I’m creating a MySQL database that needs to be able to store multiple images from each user and am unsure how I should store them. I’ve heard that you can store the image itself as binary data right into MySQL or store the images in a directory structure with references to their location in the database.
Any information on which option is better and how you would go about do this would be greatly appreciated.
There are advantages and disadvantages to both of the alternatives. Storing the actual images in the database itself means that you have as much control of the images as you do of the rest of the data and the images also get included in the database backups. Storing them separately means they take up less space but are accessible to anyone and not controlled by the database. So deleting everything in the database that the image is associated with would not necessarily delete the image.
You need to work out which of the advantages and disadvantages of the two alternatives are the more important to your situation in order to decide which way to go.
Basically neither alternative is always better than the other.

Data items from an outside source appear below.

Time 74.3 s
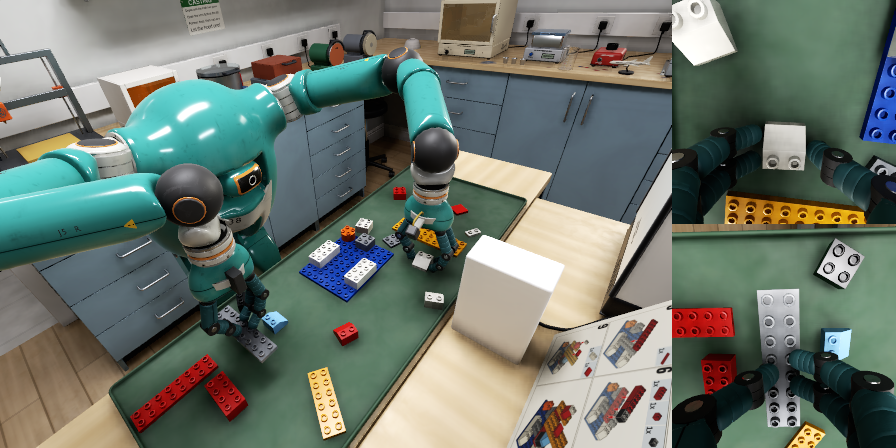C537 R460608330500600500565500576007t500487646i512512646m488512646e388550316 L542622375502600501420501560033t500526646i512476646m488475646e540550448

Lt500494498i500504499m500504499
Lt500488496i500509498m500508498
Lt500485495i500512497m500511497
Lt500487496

One thing you need to keep in mind is the sizes of the files, say the files being stored are 10MB in size, now just a few that size you can get away with storing in the database but if you’ve got 1,000s of them at 10MB a time, then the database is going to get huge and could make backing up the db a PITA
I’ve hears of a company that decided that because the thousands of images would take up so much space in the database they kept them outside in a separate folder. Only the database was backed up so when the system crashed they lost all their images. It wasn’t quite as bad as they thought though because only about 10% of the images were still referenced from within the database so the 90% of what they lost they could have got rid of much earlier anyway (and would have been if the images were stored in the database).
It wasn’t quite as bad as they thought though because only about 10% of the images were still referenced from within the database so the 90% of what they lost they could have got rid of much earlier anyway (and would have been if the images were stored in the database).

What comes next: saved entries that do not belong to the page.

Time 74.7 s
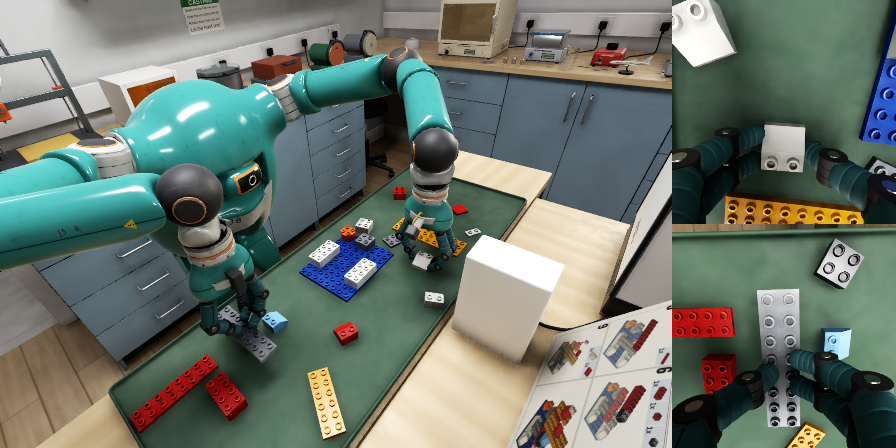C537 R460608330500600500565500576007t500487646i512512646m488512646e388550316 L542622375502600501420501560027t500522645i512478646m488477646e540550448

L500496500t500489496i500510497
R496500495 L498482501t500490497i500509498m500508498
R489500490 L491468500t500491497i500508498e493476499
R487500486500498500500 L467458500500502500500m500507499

This is true. Of course, it isn’t that difficult to write the code in a way it deletes the images from the folder as well.
And sooner or later you’ll have to put those images in a folder anyway, don’t you? You can’t show an image that is stored in a database.
My personal prefernce would be to store images in the file system, recording their details (name, extension, size, folder etc) in the database using unlink() when deleting a file (and obviously removing the relevant entry from the db.
If the disk that a db with images stored in it fails then your going to loose the images, just as easily as if they are stored in the file system on a disk that has failed (though some of the images could potentially be recovered, there are companies about who can recover files), it is probably easier to try and recover individual images which have been stored in the file system from a failed disk then it would be to recover them when they are stored in a database.
If images are stored in a db and the db becomes corrupted beyond repair then all images are lost, where as if they are stored in the file system and the db becomes corrupted then the relevant script(s) could be run to rebuild the db. If whatever has happened to a disk has corrupted the images when they are stored in the file system then chances are that the db may also have been corrupted unless the db is stored on a separate disk.
In either case whether the images are stored in the db or in the file system, in addtion to backing up the db, the file system should also be backed up. If the images are stored in the db, once the db reaches a certain point then your options for backup methods are more limited, if the db reaches whatever the maximum size capacity is for bluray disks then your only option for backups would be to another hard drive.
Is the server that you intend to use a shared server or a dedicated server? Is it a virtual private server?
In both cases you’ll need to consider permissions (who has access and what rights).
No - you can display then straight from the database into the web page by using the appropriate code.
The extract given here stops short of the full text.